Form: 424B3

Prospectus filed pursuant to Rule 424(b)(3)

December 6, 2017

 

Supplement No. 2 Rule 424(b)(3) Registration
Dated December 6, 2017 No. 333-220438
(To Prospectus dated October 17, 2017)  

 

MARATHON PATENT GROUP, INC.

 

This prospectus supplement (“Supplement”) modifies, supersedes and supplements information contained in, and should be read in conjunction with, that certain prospectus, dated October 17, 2017 and as supplemented and amended to date (“Prospectus”), of Marathon Patent Group, Inc. This Supplement is not complete without, and may not be delivered or used except in connection with, the original Prospectus.

 

The information included in this Supplement modifies and supersedes, in part, the information in the Prospectus.
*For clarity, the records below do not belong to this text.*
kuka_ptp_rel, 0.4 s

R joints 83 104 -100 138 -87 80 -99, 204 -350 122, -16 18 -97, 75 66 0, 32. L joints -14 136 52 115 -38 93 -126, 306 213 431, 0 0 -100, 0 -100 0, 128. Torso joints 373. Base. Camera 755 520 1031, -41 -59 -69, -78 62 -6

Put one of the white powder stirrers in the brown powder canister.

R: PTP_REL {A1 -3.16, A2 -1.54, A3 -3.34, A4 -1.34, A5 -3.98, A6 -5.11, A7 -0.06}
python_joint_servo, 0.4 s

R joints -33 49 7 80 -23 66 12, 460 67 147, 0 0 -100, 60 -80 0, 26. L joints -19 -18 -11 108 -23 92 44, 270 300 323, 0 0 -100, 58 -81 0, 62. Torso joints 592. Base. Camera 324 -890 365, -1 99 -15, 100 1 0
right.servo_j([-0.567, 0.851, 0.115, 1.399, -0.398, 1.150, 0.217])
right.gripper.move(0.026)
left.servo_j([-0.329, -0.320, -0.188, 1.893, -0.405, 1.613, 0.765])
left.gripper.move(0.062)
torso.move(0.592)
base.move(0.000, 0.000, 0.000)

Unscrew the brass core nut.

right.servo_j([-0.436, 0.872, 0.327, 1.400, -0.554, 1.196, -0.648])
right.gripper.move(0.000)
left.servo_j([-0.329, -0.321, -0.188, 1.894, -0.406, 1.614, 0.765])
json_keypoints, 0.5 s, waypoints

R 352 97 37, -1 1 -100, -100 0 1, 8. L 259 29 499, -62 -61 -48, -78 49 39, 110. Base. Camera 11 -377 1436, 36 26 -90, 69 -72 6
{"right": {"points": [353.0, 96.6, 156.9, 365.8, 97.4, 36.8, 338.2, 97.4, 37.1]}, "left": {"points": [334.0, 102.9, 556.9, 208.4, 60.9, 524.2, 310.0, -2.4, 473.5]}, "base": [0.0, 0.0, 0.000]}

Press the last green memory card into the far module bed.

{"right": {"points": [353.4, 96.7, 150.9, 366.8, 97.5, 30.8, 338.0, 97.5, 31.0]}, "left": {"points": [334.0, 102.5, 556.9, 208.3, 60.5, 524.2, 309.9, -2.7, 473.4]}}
Any information that is modified or superseded in the Prospectus shall not be deemed to constitute a part of the Prospectus, except as modified or superseded by this Supplement.

 

We may amend or supplement the Prospectus from time to time by filing amendments or supplements as required. You should read the entire Prospectus and any amendments or supplements carefully before you make an investment decision.

 

See “Risk Factors” beginning on page 6 of the prospectus dated October 17, 2017, for risk factors and information you should consider before you purchase shares.

 

Recent Developments

 

The Company registered an aggregate of 1,588,564 shares of Common Stock issuable upon conversion of 5% convertible promissory notes on behalf of Revere Investments LP. (“Revere”). On October 30, 2017, the Company affected a 4-1 reverse stock split. All numbers in this Supplement reflect such reverse stock split. On September 5, 2017, Deane A. Gilliam converted her promissory note to 175,000 shares of Common Stock. On October 31, 2017, Deane A. Gilliam transferred the Common Stock to the Deane A. Gilliam 2017 Irrevocable Family Trust. Accordingly, the Selling Stockholders section in the Prospectus is amended to replace Deane A. Gilliam as the Selling Stockholder with the Deane A. Gilliam 2017 Irrevocable Family Trust. Ari Raskas exercises sole voting and dispositive power over the Deane A. Gilliam 2017 Irrevocable Family Trust and thus is deemed to beneficially own such shares pursuant to Rule 13 d-3 under the Exchange Act. The address for the Deane A. Gilliam 2017 Irrevocable Family Trust is 1325 Franklin Avenue, Suite 335, Garden City, New York 11530.